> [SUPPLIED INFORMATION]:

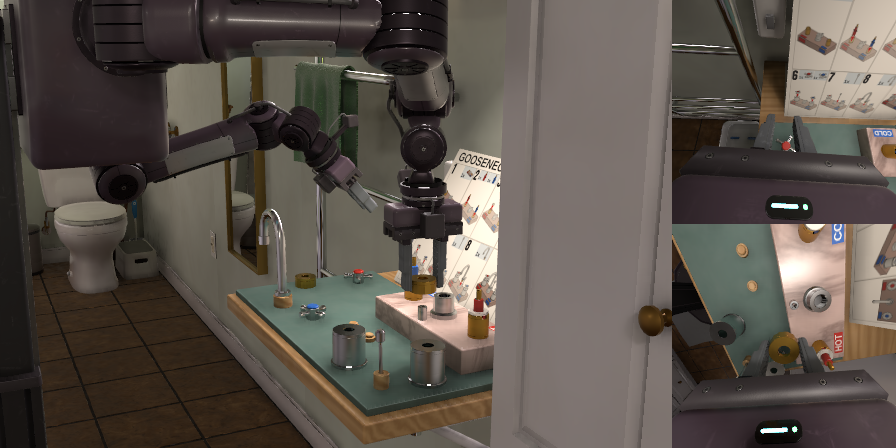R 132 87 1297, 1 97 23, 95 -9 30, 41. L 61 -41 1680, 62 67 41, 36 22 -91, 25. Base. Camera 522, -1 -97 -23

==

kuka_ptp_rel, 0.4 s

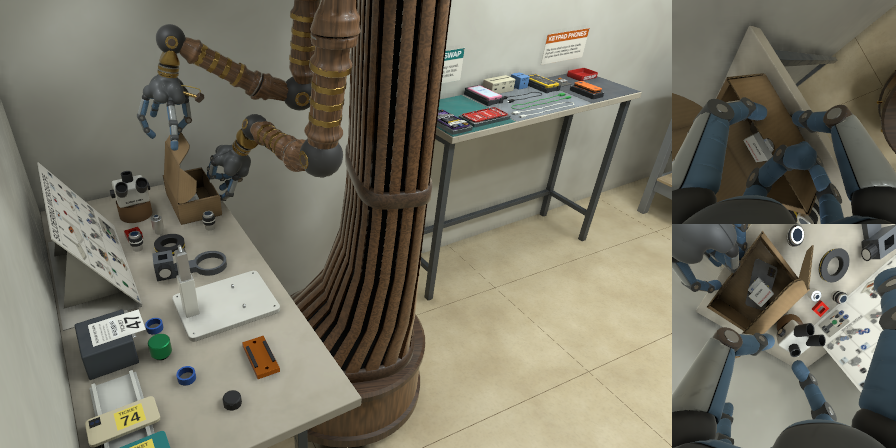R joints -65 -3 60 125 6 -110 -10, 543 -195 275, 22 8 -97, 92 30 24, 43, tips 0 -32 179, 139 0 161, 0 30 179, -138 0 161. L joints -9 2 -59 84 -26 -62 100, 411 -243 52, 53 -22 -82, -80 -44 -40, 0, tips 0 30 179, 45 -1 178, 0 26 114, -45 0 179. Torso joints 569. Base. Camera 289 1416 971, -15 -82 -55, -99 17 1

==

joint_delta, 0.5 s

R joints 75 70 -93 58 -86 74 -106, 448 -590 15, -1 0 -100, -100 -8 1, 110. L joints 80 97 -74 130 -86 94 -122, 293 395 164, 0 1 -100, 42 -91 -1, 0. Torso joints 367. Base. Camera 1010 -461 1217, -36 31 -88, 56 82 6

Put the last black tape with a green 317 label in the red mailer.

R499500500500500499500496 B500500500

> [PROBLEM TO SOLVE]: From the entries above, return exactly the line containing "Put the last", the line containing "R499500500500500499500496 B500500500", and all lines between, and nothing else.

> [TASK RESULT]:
Put the last black tape with a green 317 label in the red mailer.

R499500500500500499500496 B500500500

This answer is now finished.